Auto-review is a safety architecture for OpenAI Codex that uses a secondary AI agent to approve or deny sensitive actions. It provides a middle ground between manual human approval, which is slow, and full access mode, which is risky. This system allows coding agents to perform complex tasks autonomously while maintaining security oversight.
When a Codex agent reaches a sandbox boundary—such as attempting a network call or running a script outside its designated folder—it requests escalation. A separate agent, powered by GPT-5.4 Thinking, reviews the request against security policies and user intent. This separation of roles ensures the safety check is independent of the task-oriented primary agent.
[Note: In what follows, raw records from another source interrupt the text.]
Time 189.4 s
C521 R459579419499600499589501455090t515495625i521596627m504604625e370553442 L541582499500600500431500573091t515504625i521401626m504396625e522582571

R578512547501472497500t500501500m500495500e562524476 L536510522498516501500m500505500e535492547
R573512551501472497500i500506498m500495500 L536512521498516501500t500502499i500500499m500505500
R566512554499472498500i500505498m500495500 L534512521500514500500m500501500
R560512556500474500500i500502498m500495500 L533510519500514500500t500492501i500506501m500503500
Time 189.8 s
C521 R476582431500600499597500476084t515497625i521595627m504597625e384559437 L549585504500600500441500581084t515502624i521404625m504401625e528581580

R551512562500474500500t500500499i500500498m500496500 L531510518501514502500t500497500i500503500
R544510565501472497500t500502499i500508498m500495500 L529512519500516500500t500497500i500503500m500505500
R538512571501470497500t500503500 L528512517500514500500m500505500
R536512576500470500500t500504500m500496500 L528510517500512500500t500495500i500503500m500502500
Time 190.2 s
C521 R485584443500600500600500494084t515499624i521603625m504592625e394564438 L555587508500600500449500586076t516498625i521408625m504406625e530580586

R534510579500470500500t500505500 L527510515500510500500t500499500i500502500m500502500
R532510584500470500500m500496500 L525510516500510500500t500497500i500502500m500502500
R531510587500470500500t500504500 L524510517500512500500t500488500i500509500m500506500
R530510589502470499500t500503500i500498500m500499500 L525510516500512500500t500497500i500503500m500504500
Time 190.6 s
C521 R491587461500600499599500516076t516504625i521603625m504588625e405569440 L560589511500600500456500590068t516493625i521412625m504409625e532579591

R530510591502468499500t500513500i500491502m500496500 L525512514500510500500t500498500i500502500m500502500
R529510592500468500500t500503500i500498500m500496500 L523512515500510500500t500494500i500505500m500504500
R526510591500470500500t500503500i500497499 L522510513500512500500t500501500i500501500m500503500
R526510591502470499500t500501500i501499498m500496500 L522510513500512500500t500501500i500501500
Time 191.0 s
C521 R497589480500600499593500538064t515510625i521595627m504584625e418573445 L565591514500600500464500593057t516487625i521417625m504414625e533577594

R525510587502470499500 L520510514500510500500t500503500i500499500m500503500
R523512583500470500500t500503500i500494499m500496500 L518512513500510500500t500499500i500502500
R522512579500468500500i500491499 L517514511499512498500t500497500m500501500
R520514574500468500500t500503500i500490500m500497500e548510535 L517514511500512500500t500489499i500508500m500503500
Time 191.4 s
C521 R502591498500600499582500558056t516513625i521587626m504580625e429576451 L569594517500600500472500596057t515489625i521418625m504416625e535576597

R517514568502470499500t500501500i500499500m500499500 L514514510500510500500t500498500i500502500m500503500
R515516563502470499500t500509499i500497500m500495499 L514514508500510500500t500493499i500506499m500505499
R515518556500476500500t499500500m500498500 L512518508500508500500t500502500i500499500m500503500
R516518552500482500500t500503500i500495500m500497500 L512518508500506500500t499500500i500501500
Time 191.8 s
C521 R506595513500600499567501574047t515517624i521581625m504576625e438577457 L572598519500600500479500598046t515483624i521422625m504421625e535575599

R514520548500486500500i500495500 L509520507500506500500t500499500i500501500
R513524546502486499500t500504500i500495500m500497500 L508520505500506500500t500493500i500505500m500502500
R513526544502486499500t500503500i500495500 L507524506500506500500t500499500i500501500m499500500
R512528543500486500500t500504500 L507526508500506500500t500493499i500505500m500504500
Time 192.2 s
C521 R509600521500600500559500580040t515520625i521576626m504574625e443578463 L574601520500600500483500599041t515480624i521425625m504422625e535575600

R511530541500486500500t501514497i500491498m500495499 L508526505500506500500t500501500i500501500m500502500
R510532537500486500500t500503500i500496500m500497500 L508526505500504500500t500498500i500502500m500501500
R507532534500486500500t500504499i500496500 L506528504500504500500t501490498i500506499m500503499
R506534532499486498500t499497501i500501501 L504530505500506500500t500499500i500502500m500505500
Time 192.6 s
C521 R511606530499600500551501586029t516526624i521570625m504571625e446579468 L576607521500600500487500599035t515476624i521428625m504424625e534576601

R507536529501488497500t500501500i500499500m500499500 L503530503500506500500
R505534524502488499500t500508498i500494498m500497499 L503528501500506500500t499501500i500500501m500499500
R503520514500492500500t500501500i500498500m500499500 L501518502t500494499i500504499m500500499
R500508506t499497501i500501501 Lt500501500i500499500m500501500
Yes, OpenAI has open-sourced the Auto-review logic within the official Codex repository on GitHub. The company released the code to encourage community scrutiny and iteration on agent oversight methods. This allows developers to implement similar agent-reviewing-agent safety patterns in their own agentic applications and research environments.
In internal evaluations, Auto-review achieved a 99.3% recall rate for detecting prompt injections and a 90.3% recall rate for agent overreach, which includes unintended data transfers or security weakening. It also successfully identified 96.1% of malicious actions in MonitoringBench, a dataset designed to test if agents can covertly carry out harmful tasks.
When Auto-review denies a request, it provides the primary agent with a rationale for the rejection. In more than half of internal cases, the Codex agent uses this feedback to find a safer alternative path to complete the task without human intervention. If the agent repeatedly attempts unsafe actions, the system automatically stops the session.